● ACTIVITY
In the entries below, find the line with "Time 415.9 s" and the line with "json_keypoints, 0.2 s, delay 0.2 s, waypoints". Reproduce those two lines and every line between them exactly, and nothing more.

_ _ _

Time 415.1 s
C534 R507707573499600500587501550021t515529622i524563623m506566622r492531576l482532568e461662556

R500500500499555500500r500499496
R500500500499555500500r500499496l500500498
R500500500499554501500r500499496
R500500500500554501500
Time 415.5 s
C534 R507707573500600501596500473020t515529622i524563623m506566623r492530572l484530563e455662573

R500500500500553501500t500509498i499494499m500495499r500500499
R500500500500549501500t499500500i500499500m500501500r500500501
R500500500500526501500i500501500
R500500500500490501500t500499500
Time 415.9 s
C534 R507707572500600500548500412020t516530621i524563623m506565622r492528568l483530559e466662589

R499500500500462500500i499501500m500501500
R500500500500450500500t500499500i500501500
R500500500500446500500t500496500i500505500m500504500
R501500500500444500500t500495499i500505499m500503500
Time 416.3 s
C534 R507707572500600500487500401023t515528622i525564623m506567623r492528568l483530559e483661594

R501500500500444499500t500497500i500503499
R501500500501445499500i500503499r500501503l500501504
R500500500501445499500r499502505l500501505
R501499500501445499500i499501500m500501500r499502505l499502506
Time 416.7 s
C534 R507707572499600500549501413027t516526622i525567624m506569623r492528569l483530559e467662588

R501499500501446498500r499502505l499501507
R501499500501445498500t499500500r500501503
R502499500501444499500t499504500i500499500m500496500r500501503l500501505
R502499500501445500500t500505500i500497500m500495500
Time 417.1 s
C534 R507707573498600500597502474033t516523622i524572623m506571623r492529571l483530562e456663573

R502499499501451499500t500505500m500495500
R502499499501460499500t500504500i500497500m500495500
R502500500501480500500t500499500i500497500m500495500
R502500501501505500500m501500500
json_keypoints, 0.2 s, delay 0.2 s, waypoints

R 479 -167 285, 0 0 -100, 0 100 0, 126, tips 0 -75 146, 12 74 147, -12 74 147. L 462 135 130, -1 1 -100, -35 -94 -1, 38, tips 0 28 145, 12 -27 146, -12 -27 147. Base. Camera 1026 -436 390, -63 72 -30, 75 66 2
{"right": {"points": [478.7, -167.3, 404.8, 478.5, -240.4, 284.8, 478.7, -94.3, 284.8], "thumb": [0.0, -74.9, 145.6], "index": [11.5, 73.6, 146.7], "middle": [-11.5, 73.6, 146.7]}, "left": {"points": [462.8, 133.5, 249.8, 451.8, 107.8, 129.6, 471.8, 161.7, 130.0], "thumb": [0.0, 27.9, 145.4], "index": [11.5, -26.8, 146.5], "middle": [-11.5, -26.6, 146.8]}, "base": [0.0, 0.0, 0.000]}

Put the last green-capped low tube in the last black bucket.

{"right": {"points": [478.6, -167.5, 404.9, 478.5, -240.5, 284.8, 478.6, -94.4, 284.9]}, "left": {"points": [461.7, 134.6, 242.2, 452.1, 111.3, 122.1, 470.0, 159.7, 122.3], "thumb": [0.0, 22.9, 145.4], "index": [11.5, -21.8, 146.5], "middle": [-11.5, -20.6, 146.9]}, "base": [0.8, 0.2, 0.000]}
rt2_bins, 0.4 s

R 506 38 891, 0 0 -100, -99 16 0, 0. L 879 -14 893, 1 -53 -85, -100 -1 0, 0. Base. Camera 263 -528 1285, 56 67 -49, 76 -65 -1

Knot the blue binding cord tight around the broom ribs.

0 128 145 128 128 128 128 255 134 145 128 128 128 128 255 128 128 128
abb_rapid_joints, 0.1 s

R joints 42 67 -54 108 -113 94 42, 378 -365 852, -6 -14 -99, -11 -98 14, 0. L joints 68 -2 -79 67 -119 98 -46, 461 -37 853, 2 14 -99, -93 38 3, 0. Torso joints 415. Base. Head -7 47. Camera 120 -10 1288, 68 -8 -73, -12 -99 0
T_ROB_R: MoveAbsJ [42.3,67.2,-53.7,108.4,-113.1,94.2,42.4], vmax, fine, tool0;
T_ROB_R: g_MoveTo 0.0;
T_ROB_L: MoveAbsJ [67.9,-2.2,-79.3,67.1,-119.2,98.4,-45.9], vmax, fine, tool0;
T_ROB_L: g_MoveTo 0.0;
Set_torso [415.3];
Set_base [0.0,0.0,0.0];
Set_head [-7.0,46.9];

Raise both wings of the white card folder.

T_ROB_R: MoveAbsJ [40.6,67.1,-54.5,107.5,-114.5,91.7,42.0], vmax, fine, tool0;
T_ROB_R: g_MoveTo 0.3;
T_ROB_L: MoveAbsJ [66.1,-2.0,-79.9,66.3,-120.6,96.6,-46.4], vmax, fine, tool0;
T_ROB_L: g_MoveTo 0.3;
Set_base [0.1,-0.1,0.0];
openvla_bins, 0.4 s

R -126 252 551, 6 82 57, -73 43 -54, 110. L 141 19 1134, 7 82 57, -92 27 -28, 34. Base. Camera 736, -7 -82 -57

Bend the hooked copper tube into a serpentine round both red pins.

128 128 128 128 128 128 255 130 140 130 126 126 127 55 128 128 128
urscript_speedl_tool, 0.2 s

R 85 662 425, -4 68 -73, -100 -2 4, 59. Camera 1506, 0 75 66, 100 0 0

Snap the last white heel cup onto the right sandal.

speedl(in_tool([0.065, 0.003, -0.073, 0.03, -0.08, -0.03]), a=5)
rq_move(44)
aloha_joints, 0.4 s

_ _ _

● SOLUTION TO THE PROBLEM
Time 415.9 s
C534 R507707572500600500548500412020t516530621i524563623m506565622r492528568l483530559e466662589

R499500500500462500500i499501500m500501500
R500500500500450500500t500499500i500501500
R500500500500446500500t500496500i500505500m500504500
R501500500500444500500t500495499i500505499m500503500
Time 416.3 s
C534 R507707572500600500487500401023t515528622i525564623m506567623r492528568l483530559e483661594

R501500500500444499500t500497500i500503499
R501500500501445499500i500503499r500501503l500501504
R500500500501445499500r499502505l500501505
R501499500501445499500i499501500m500501500r499502505l499502506
Time 416.7 s
C534 R507707572499600500549501413027t516526622i525567624m506569623r492528569l483530559e467662588

R501499500501446498500r499502505l499501507
R501499500501445498500t499500500r500501503
R502499500501444499500t499504500i500499500m500496500r500501503l500501505
R502499500501445500500t500505500i500497500m500495500
Time 417.1 s
C534 R507707573498600500597502474033t516523622i524572623m506571623r492529571l483530562e456663573

R502499499501451499500t500505500m500495500
R502499499501460499500t500504500i500497500m500495500
R502500500501480500500t500499500i500497500m500495500
R502500501501505500500m501500500
json_keypoints, 0.2 s, delay 0.2 s, waypoints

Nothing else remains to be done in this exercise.